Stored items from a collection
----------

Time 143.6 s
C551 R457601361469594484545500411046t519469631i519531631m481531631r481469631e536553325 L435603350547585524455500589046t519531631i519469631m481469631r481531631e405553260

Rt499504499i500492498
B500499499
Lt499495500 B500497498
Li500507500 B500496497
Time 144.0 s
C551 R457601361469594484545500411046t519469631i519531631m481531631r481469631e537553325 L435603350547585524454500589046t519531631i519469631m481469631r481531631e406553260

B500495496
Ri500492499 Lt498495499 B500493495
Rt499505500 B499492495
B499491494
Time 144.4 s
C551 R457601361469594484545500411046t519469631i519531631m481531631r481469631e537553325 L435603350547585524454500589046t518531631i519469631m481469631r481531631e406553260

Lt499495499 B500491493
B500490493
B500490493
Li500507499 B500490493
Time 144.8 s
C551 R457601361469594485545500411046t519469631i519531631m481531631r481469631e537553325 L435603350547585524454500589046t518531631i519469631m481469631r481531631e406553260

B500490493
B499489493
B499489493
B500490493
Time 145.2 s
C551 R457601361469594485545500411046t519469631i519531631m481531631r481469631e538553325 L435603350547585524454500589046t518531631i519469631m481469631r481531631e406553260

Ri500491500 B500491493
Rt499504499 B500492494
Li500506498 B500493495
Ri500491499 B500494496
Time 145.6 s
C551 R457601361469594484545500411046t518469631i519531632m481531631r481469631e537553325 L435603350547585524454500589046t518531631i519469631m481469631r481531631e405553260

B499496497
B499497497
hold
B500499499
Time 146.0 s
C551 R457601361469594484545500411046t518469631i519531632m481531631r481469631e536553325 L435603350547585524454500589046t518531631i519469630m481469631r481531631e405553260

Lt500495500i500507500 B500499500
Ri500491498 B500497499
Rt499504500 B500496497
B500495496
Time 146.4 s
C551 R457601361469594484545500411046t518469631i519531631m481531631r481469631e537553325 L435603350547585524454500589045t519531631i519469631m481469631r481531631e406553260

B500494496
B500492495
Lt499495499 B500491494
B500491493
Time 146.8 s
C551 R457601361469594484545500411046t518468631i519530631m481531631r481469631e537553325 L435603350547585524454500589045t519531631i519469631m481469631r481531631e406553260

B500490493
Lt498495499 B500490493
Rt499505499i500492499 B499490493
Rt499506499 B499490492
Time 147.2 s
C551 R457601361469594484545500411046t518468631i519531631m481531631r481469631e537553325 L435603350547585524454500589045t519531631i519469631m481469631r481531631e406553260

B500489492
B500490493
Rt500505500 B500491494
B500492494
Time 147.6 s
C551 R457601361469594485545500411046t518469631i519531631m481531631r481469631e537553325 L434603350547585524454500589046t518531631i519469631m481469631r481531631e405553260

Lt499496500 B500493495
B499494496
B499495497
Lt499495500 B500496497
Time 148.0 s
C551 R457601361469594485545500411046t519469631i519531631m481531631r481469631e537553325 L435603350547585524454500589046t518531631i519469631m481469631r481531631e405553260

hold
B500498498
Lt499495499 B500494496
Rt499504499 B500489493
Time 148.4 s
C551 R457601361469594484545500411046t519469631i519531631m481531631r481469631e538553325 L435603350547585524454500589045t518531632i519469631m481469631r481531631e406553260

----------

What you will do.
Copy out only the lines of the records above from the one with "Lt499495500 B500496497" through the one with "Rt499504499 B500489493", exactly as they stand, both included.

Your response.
Lt499495500 B500496497
Time 148.0 s
C551 R457601361469594485545500411046t519469631i519531631m481531631r481469631e537553325 L435603350547585524454500589046t518531631i519469631m481469631r481531631e405553260

hold
B500498498
Lt499495499 B500494496
Rt499504499 B500489493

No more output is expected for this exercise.